Иван Тургенев. «Немецкое море»

Около двух лет (в несколько приездов) прожил в Берлине Иван Сергеевич Тургенев (1818–1883). Первый раз он приехал сюда весной 1837 г. «доучиваться» после Санкт-Петербургского университета. Юноша был убежден, «что в России возможно только набраться некоторых приготовительных сведений, но что источник настоящего знания находится за границей».Так же, по словам Тургенева, полагал и министр народного просвещения граф Сергей Семенович Уваров, чье министерство за свой счет посылало молодых людей из России учиться в немецкие университеты.

Иван Тургенев. Рисунок Михаила Бакунина (1841)

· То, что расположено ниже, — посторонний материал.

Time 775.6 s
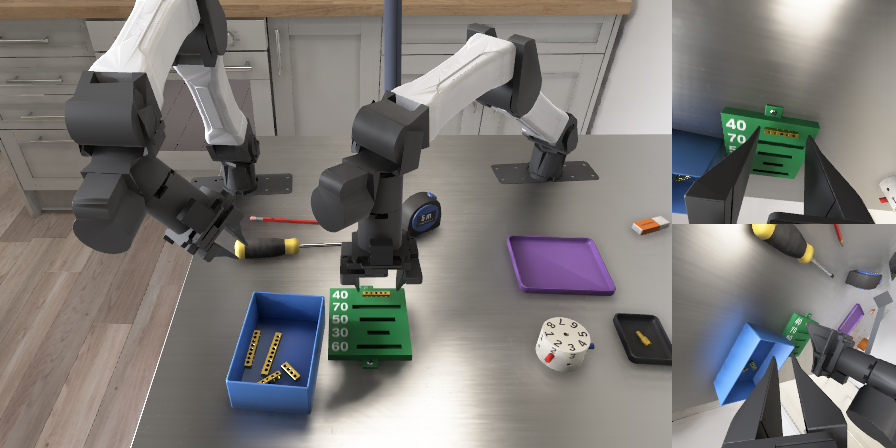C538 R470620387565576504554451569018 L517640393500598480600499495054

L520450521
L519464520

Будущему писателю было тогда 19 лет. Он давно мечтал об этой поездке, о городе, где, как он страстно надеялся, ему удастся постичь истинное знание, которым владеют немецкие философы. Тем более что он свободно говорил на немецком языке, как, впрочем, и на французском и английском. «Я бросился вниз головою в «немецкое море», долженствовавшее очистить и возродить меня, и когда я, наконец, вынырнул из его волн– я… очутился «западником» и остался им навсегда»– так характеризовал впоследствии писатель свое пребывание в стенах Берлинского университета. Там Тургенев провел два семестра: 1838/39 и 1840/41 гг., выезжая из Германии на короткое время в Италию и Россию.

Любимый Вердер

Гегельянец профессор Карл Вердер был любимым преподавателем молодого Тургенева. «Я занимался философией, древними языками, историей и с особым рвением изучал Гегеля под руководством профессора Вердера», – рассказывал потом в «Литературных и житейских воспоминаниях» писатель.

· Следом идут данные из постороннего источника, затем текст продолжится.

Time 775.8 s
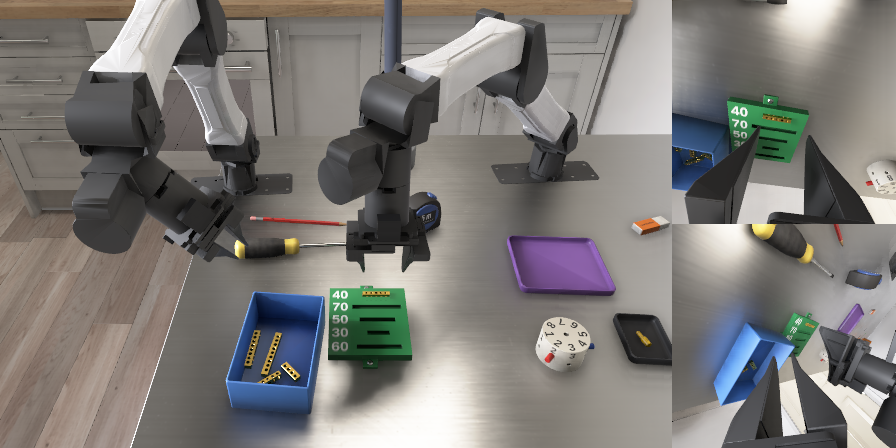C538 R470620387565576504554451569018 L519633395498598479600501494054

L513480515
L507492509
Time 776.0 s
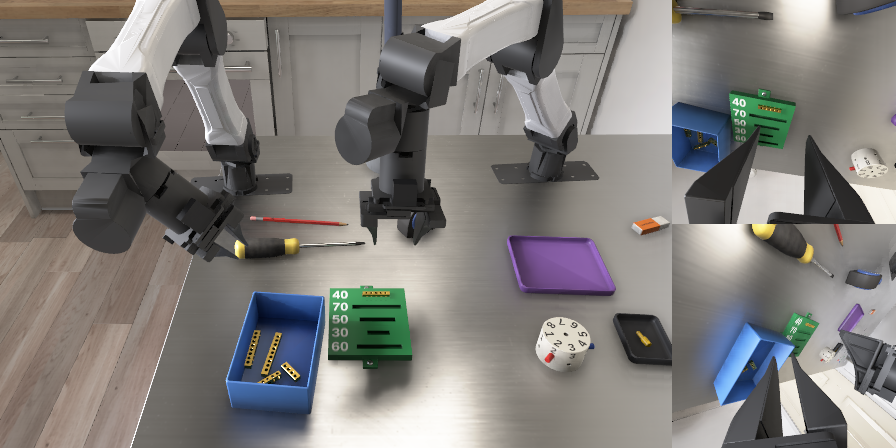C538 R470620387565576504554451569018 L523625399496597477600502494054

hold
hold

Вердер был дружен со многими российскими студентами, в круг его знакомств попал и молодой Тургенев, который брал у молодого профессора (тому было чуть больше тридцати) частные уроки. Восторженно внимая учителю, юноша буквально боготворил его. В письме одному из своих друзей Тургенев пишет: «Вы не поверите, с каким жадным интересом слушаю я его чтения, как томительно хочется мне достигнуть цели, как мне досадно и вместе с тем радостно, когда всякий раз земля, на которой думаешь стоять твердо, проваливается под ногами…»Каким трепетом, каким страстным стремлением к познанию горят эти слова! Как далека от нас эта наивная устремленность к истине…

Занятия с Вердером помогли Тургеневу углубить понимание учения Гегеля, познакомили будущего писателя с философией Канта. В дальнейшем, как отмечают литературоведы, на социально-исторические романы Тургенева часто проецировалась историческая методология Гегеля, а «таинственные повести» нередко обретали черты непознаваемой кантовской «вещи в себе», притом что в обоих жанрах звучали «немецкие» мотивы.

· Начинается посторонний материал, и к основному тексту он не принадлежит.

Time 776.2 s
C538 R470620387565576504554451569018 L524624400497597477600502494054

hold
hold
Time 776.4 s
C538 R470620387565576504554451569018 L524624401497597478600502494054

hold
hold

В Берлинском университете Вердер был звездой первой величины. Студенты, и не только русские, его обожали. Помимо глубоких энциклопедический знаний, он обладал ярким даром оратора, умел в яркой, образной форме преподносить аудитории философские постулаты, нередко облекая их в поэтические формы, используя, например, цитаты из «Фауста». Влюбленные в Вердера ученики писали тексты серенад, посвященные любимому учителю, приглашали профессиональных музыкантов, которые перекладывали эти тексты на музыку и исполняли их под окнами профессора, в окружении подпевающей им молодежи. Польщенный Вердер после концерта выходил «кланяться».